Ooh, I Like That. What's That Called? A primer on home styles

When home buyers are just getting their footing, and learning about homes and real estate, it can be difficult for them to articulate just exactly what kind of home and what kinds of features they are looking for. Perhaps a few illustrations here will help out. These simple Google searches turned up variations of each style. The first example:

COLONIAL STYLE

Colonial

Above: Colonial. when we speak of the Colonial style, we often are referring to a rectangular, symmetrical home with bedrooms on the second floor. The double-hung windows usually have many small, equally sized square panes. Think Valencia Bridgeport.

CONTEMPORARY STYLE

Contemporary

Above: Architects designed Contemporary-style homes between 1950 and 1970, and created two versions: the flat-roof and gabled types. The latter is often characterized by exposed beams. Think west Chatsworth.

CRAFTSMAN STYLE

Craftsman - The style, which was also widely billed as the "California bungalow" featured overhanging eaves, a low-slung gabled roof, and wide front porches framed by pedestal-like tapered columns. Think Pasadena.

The Other COLONIALS

Dutch Colonial

Dutch Colonial - A hallmark of the style is a broad gambrel roof with flaring eaves that extend over the porches, creating a barn-like effect. Early homes were a single room, and additions were added to each end. Think Lafayette Square in Los Angeles, off Crenshaw Blvd.

French Colonial

One distinctive feature you'll find in all French Colonial homes are DORMER WINDOWS, like the ones shown below. These are found just about everywhere these days.

Dormer Windows.

INTERNATIONAL STYLE

International Style

International Style homes introduced the idea of exposed functional building elements, such as elevator shafts, ground-to-ceiling plate glass windows, and smooth facades.

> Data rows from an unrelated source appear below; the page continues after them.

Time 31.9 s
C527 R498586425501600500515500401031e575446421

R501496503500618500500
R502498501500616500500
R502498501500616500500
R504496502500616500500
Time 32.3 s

The style was molded from modern materials--concrete, glass, and steel--and is characterized by an absence of decoration. Think Hollywood Hills.

MONTEREY STYLE

Monterey

A defining feature of Montereys: a second-floor with a balcony. In today's Montereys, balcony railings are typically styled in iron or wood; roofs are low pitched or gabled and covered with shingles. Think Los Feliz.

MEDITERRANEAN STLE

Mediterranean-style homes mimic those traditionally found in Mediterranean countries.

Mediterranean-style homes mimic those traditionally found in Mediterranean countries, or in our case, Valencia Westridge! A low-pitched tile roof, often red, is the most distinctive characteristic of this style of home plan.

PRAIRIE STYLE

Prairie Style

Frank Lloyd Wright, America's most famous architect, designed the first Prairie-style house, and it's still a common style throughout the Midwest. Prairie houses come in two styles—boxy and symmetrical or low-slung and asymmetrical. Seems like more than a few higher end HOA clubhouses are styled like these.

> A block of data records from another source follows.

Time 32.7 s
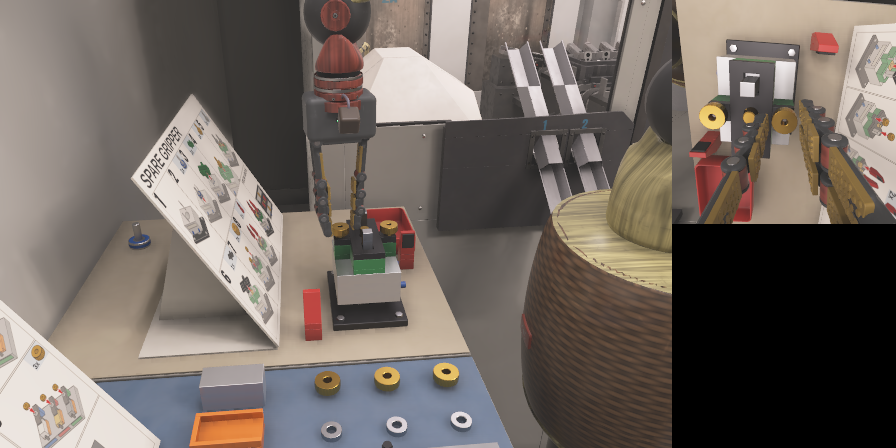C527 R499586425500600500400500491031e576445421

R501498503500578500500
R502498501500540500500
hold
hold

Aliento Clubhouse in Canyon Country

PUEBLO STYLE

Pueblo Style

Taking its cues from Native American and Spanish Colonial styles, chunky looking Pueblos emerged around 1900 in California, but proved most popular in Arizona and New Mexico, where many original designs still survive. The style is characterized by flat roofs, parapet walls with round edges, earth-colored stucco or adobe-brick walls, straight-edge window frames, and roof beams that project through the wall.

Parapets are the walls that extend up above the roofline, surrounding the roof.

RANCH STYLE

Ranch Style

All Ranch style homes are single story, but not all single story homes are Ranch Style. (For example, see Shotgun and Spanish Eclectic below) These are characterized by their one-story, pitched-roof construction, built-in garage, wood or brick exterior walls, sliding and picture windows, and sliding doors leading to patios.

SHOTGUN STYLE

Shotgun Style. Most Tiny houses these days are minaturized versions of the Shotgun style.

SHED STYLE

Shed Style

A subset of the Modern style, Shed homes were particular favorites of architects in the 1960s and 1970s. They feature multiple roofs sloping in different directions, which creates multigeometric shapes; wood shingle, board, or brick exterior cladding; recessed and downplayed front doorways; and small windows. There's virtually no symmetry to the style. Think Seco Canyon past Decoro, like the photos below.

Shed style in Saugus.

SPANISH ECLECTIC

Spanish Eclectic

Most common in the Southwest and Florida, Spanish-style architecture takes its cues from the missions of the early Spanish missionaries--such as the one at San Juan Capistrano. The houses usually have low-pitched tiled roofs, white stucco walls, and rounded windows and doors. Other elements may include scalloped windows and balconies with elaborate grill work.

SHINGLE STYLE

Shingle Style

Shingle Style homes are characterized by unadorned doors, windows, porches, and cornices; continuous wood shingles; a steeply pitched roof line; and large porches. The style hints at towers, but they're usually just extensions of the roof line. Think Tarzana.

SPLIT-LEVEL

Split Level

Perhaps what we see the most in Newhall and Saugus, Split Levels were created to sequester certain living activities--such as sleeping or socializing--split levels offered an multilevel alternative to the square box homes of the 1950's. The nether parts of a typical design were devoted to a garage and TV room; the mid-level, which usually jutted out from the two-story section, offered "quieter" quarters, such as the living and dining rooms; and the area above the garage was designed for bedrooms.

TUDOR STYLE

Tudor Style

Tudors became popular in the 1920s and continues to be a mainstay in suburbs across the United States. The defining characteristics are half-timbering on bay windows (shown below) and upper floors, and facades that are dominated by one or more steeply pitched cross gables. Patterned brick or stone walls are common, as are rounded doorways, multi-paned casement windows, and large stone chimneys

Bay Windows

There are more than a dozen other architectural styles, that aren't shown here, as they are a one in a 5,000 type home in Southern California. Chances are, if you want one of those, you already know everything you want to know already.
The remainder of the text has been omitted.